External Validity Experiments:
To address concerns about the generalizability of these findings to real-world tasks, three supplementary experiments were conducted:

  1. Messiness Factors: HCAST and RE-Bench tasks were scored against 16 "messiness" factors (e.g., resource-limited, novel, dynamic environment). While models performed worse on tasks with higher messiness scores, the trend in AI agent performance over time was consistent across both lower and higher messiness subsets, with no evidence of plateaus.
  2. SWE-bench Verified [7]: Replication of the methodology on SWE-bench Verified, which includes human difficulty annotations, confirmed the exponential trend, with an even shorter doubling time. This might be due to potential underestimation of contractor time for easier SWE-bench tasks by maintainer-centric difficulty annotations.
  3. Internal Pull Requests (PRs): Evaluation of AI agent performance on internal PRs revealed significant differences in human completion times (contractors taking 5-18x longer than repo maintainers).
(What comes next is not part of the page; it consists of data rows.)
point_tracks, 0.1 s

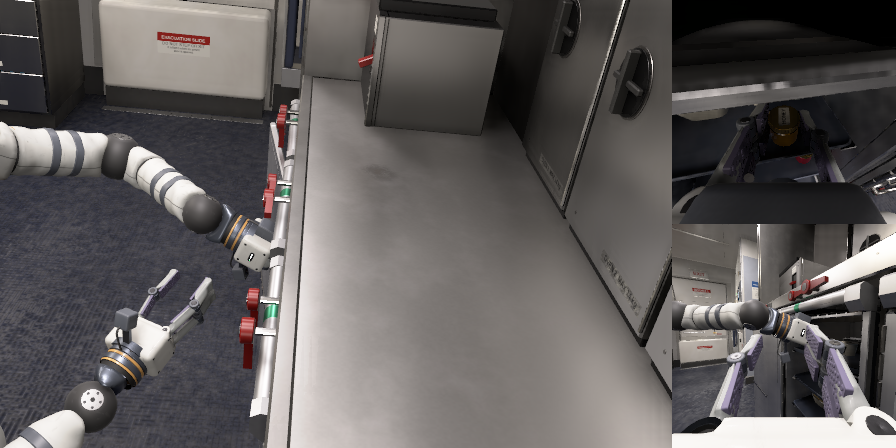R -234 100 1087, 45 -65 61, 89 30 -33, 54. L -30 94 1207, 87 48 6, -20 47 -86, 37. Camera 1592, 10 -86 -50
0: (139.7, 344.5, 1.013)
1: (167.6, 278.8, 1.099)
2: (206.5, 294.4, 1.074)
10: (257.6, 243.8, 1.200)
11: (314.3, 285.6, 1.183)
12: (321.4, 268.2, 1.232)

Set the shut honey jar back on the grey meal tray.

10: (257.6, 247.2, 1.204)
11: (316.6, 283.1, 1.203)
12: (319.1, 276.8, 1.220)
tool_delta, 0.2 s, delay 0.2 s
When contractor time was used as the task length measure, the AI time horizons derived from the combined SWAA, HCAST, and RE-Bench data were compatible with AI agent performance on internal PRs.

The supplementary experiments provided little evidence that performance trends are meaningfully slower on more realistic tasks tested, though they highlighted that AI agent time horizons can vary significantly based on task domain and the reference human population.

Implications:
Naively extrapolating the observed trend suggests that AI systems could achieve a time horizon of over one month (167 work hours) between late 2028 and early 2031. However, this extrapolation is subject to external validity concerns and potential changes in future growth rates. The paper discusses various factors that could either accelerate or decelerate this trend.